Beat-Up Refrigerator... Or Modern Art?

Larry Cooner on Saturday, August 11, 2001

from the maybe-he's-having-a-yard-sale dept.

REDTON -- Old Man McGlergle's front yard contains several beat-up refrigerators, broken-down cars, faded Confederate flags, and rotten piles of wood. After years of complaining, the neighbors have convinced the Redton City Council to enact an ordinance outlawing the operation of a junk yard or trash heap within city limits.

Mr. McGlergle isn't going to take this without a fight, however. At a crowded city council meeting held yesterday, he said that the objects in his front yard represent "modern art".

"Those aren't transmission blocks hanging from that tree. Those are symbols representing the eternal struggle between man and machine," he said. "That's not a pile of rotten timber, but a metaphor for how our existence is constantly changing and decaying."

Many in attendance at the meeting didn't buy McGlergle's explanation. "Bullshit!" yelled Doc Williams. "What the hell is this guy smoking? And where can I get some for myself?"

About six months ago, Bob McGlergle returned from a two-week trip to California, commonly known in these parts as the "Left Coast". According to his neighbors, he hasn't been the same since.

"It's obvious those liberal hippie freaks have brainwashed Bob somehow with all of their fancy big city talk about art and culture," said Gertrude Gerlicke.

Members of the city council weren't sure how to proceed with enforcing the new ordinance. After all, Mr. McGlergle has a big sign out front that says, "I've got a permit. It's called the Second Amendment."

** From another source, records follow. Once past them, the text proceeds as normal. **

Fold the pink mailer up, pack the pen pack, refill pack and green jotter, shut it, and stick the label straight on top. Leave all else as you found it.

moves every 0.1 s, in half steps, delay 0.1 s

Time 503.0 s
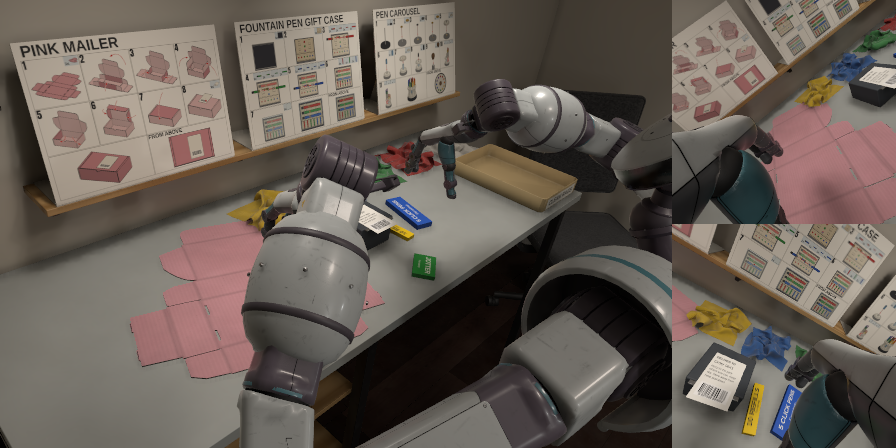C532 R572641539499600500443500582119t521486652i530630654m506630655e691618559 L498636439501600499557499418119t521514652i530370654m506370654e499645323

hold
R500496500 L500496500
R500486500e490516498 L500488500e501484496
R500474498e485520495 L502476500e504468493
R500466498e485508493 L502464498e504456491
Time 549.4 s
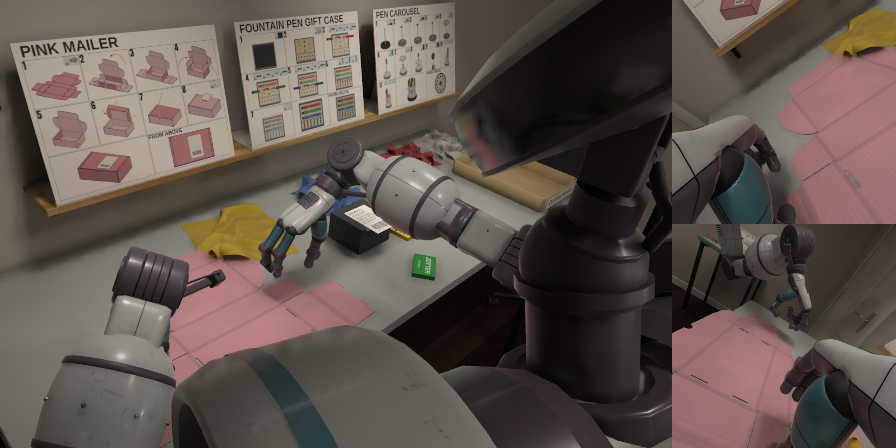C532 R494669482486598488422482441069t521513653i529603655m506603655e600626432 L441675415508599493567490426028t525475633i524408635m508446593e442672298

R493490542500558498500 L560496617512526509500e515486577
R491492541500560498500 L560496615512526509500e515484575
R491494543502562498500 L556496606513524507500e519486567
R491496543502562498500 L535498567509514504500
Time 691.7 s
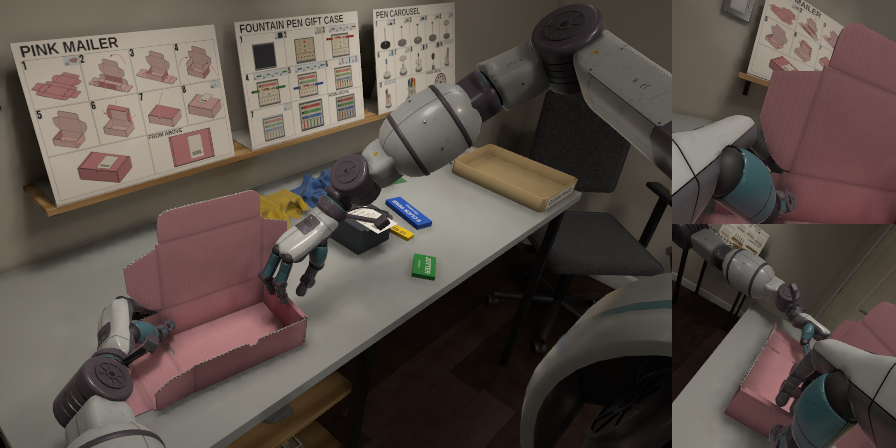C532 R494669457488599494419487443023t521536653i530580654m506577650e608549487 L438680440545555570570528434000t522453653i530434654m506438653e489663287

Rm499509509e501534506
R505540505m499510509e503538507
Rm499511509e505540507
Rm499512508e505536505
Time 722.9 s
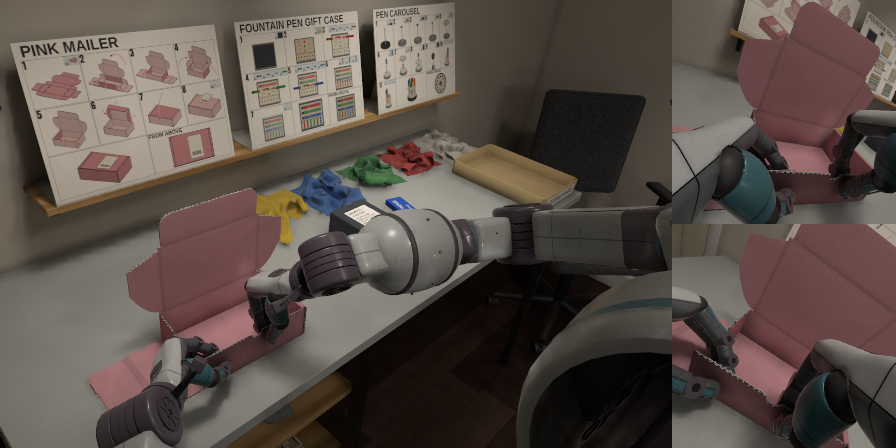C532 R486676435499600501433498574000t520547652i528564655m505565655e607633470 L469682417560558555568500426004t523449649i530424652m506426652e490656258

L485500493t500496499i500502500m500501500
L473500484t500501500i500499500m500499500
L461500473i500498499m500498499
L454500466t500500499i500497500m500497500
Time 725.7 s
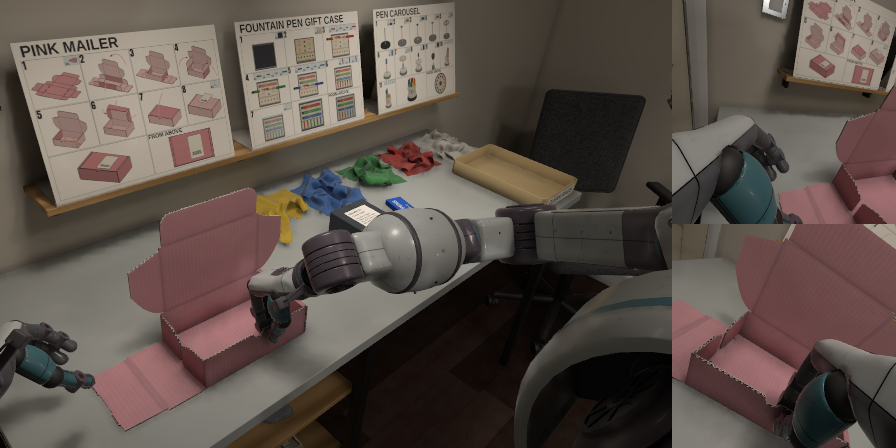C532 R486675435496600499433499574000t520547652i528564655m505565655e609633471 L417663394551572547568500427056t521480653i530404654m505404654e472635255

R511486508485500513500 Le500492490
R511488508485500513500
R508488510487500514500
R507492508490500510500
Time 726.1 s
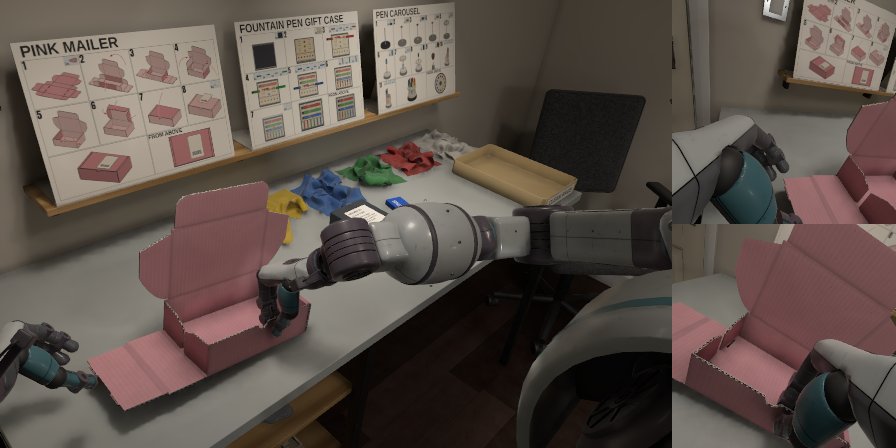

Said coucilman Floyd Dunce, "We all know McGlergle has a large cabinet filled with loaded shotguns -- and I'm talking about real guns with real bullets, not artistic symbols of the struggle between right and wrong or some such bull. I'm not going near that place."

The mayor has offered to lend the city's cow for a few days to help cut the grass and weeds that have grown up around some of the beat-up cars. Mr. McGlergle, however, wasn't very keen on the offer. "That grass represents the challenges and perils that face modern-day America. It's my canvas. So there!"